Deborah includes a writer’s prayer in her essay as she says “Prayer helps to connect you to the universal source.” I suggest anything that helps you designate your writing time as separate and special from other tasks. You could light some sage for instance and that “holy smoke” could let others in your household know, Do Not Disturb.
“Spiritual writing as a process does not necessarily lead to a sale,” as Deborah points out. That’s the case with all the writing we do. If you do publish your work and there’s a book out there in the world, many have said the writing process was much more exciting than the editing and publishing. And then there’s the marketing aspect which is very different from sitting in a room alone.
Jeff Herman has included an article in his guide about PPDS: “Post-Publication Depression Syndrome.” I haven’t seen anything written on this topic but I’ve heard from writers that while the signing of a contract with a publisher may be exciting, the arrival of a box of books, even if they’re yours, doesn’t live up to those heady days of being “accepted.” As Jeff says: “Everything preceding the point of publication involves drama, excitement, and anticipation.”
While some writers have been invited to appear on talk shows and at celebrity parties, most have found publication to be “surprisingly uneventful.” As for readings, most writers have stories about travelling to out-of-the-way places where the organizers (the store owner, or librarian) are the only people there!
Jeff doesn’t make suggestions for writers with PPDS beyond seeking out other “published writers in pain.” It is a good idea to get together with other writers and just discuss what’s going on. Writing is a solitary occupation and to hear from others about the process can help you feel you’re not alone.
Part 2 includes “Publishing Conglomerates” known as “The Big 5.” Little, Brown and Company; HarperColllins Publishers; and Penguin Random House are among them.

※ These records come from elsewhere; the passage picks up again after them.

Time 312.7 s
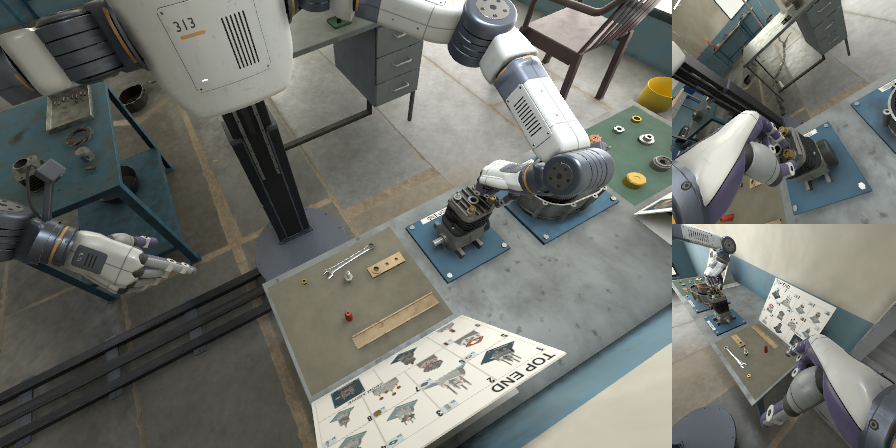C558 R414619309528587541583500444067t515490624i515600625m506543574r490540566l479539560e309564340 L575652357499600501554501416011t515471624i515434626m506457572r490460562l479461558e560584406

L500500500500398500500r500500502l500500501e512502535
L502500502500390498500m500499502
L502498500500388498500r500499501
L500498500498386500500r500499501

Part 3 is made up of a listing of the “Independent Presses” in the U.S. New World Library is included there and as with the other listings, there’s a description of subjects they’re looking for, their website, and the names of the Editorial Director. And look there’s Jason Gardner, Executive Editor, to whom I actually sent a book proposal in the past. And yes, I got a very nice response but alas, no contract. That was for Writing Life which is doing well as a self-published book for my mentoring program.
University Presses (US) have a separate section and Part 5 is a listing of Canadian Book Publishers. Greg Ioannou, President of Colborne Communications in Toronto, has written the introduction. As he points out, “Publishers are less frustrated by poor writing than they are by poorly executed submissions.”
Our West Coast publishers are among the listings such as Arsenal Pulp Press, Harbour Publishing, Heritage House Publishing, New Society Publishers, Oolichan Books, Orca Book Publishers and Ronsdale Press. There are Canadian publishers not listed here so best to have a look at Canadian books you’re reading and see who the publisher is if you’re hunting for possibilities. And attend readings to learn more about what’s being published and who’s doing the publishing. This is a good way to find out about the various poetry presses for instance.
The section on Literary Agents is a detailed one including the kinds of work they represent, how they want writers to pitch to them, how they became literary agents and various other answers to posed questions that give their opinions on publishing and reveal what they like to do on their own time.
As for Canadian literary agents, you can find a list of them through the Writers Union of Canada.
Part 7 is a listing of “Independent Editors.” These are people who are qualified to help improve your book proposal and/or manuscript. Many writers take this step first before finding an agent.
A Glossary ends the book. Wouldn’t we writers like to add “advance,” “author tour,” and “bestseller” to our personal glossary? As I’ve had a book of poetry published (Fishing for Mermaids by Leaf Press, 2014), I can add “book contract” and “royalty” to mine.